The GAAP financial highlights for the Fourth Quarter and Full Year Ended December 31, 2009 are:
 
Fourth quarter 2009 revenues have increased to $158.8 million, up 9.8 percent from $144.7 million in the third quarter of 2009. GAAP revenues for the year 2009 were $583.1 million, 6.6 percent down from $62 4. 2 million in 2008.
 
  • Revenues: The gross profit has also increased to $93.7 million, or 9.7 percent, up from $85.4 million, in the third quarter 2009 and compared to $101.7 million, or 7.9 percent down from the fourth quarter of 2008; Gross profit for the year 2009 was $345.9, or 59.3 percent gross margin, compared to $385.4 million, or 61.7 percent gross margin in 2008.
 
  • Operating Income: The operating income has increased to $11.0 million, or 6.9 percent operating margin, up from $4.8 million, or 3.3 percent in the third quarter of 2009 and compared to $15.8 million, or 9.7 percent, in the fourth quarter of 2008.
 
  • Net Income: Fourth quarter 2009 net income has increased to $12.7 million, from $7.8 million in the third quarter 2008, and compared to $18.7 million in the fourth quarter 2008. Net income for the year 2009 increased to $42.8 million, up from $39.1 million in 2008.
 
  • Earnings Per Fully Diluted Share: Earnings per fully diluted share in the fourth quarter were $0.20, compared to $0.12 per share, for the third quarter of 2009 and $0.31 in the fourth quarter 2008. Earnings per share on a fully diluted basis, for the year 2009 increased to $0.68 from $0.64 in 2008.
 
  • Operating Cash Flow and Cash Balance: It was $29.4 million. 2009 operating cash flow was $119.7 million.

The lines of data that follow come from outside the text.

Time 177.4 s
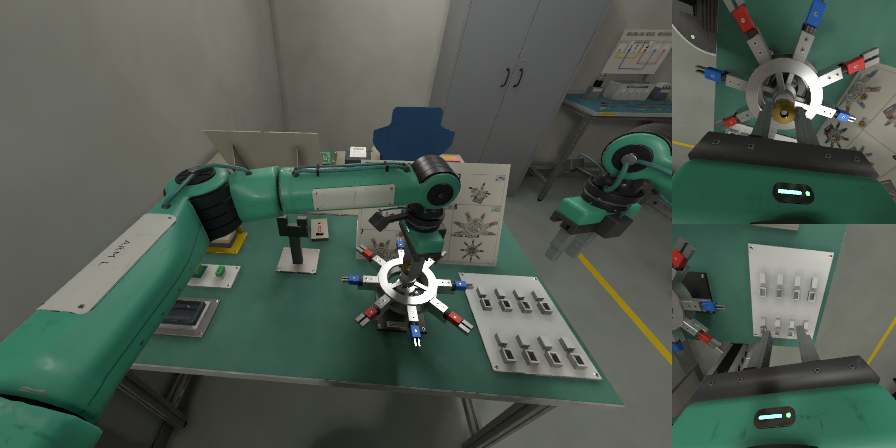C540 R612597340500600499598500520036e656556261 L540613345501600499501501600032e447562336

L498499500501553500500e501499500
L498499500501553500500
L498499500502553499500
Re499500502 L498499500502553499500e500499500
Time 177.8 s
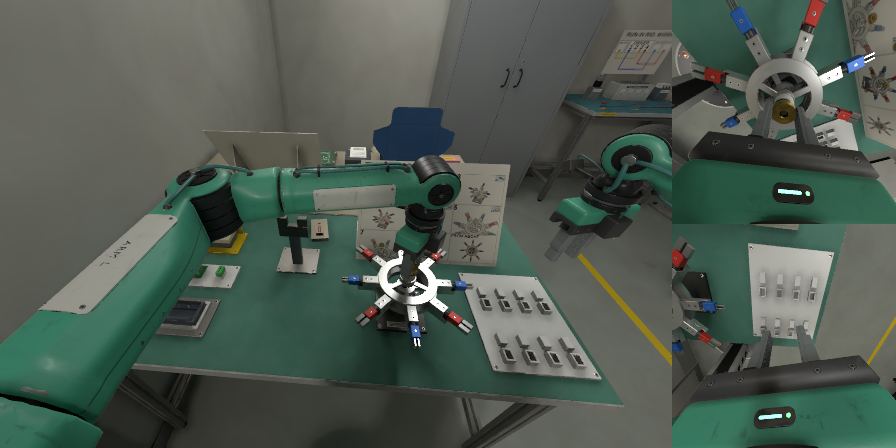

Total cash and equivalents as of December 31, 2009 were $548.5 million, with no debt.
 
Bregman continued, “We are confident that these achievements, coupled with our superior technology, products, and excellent team, will drive NICE’s growth in 2010 and beyond.”
 
In related news, NICE has won $55 million mega security contract from a government agency for its security solutions.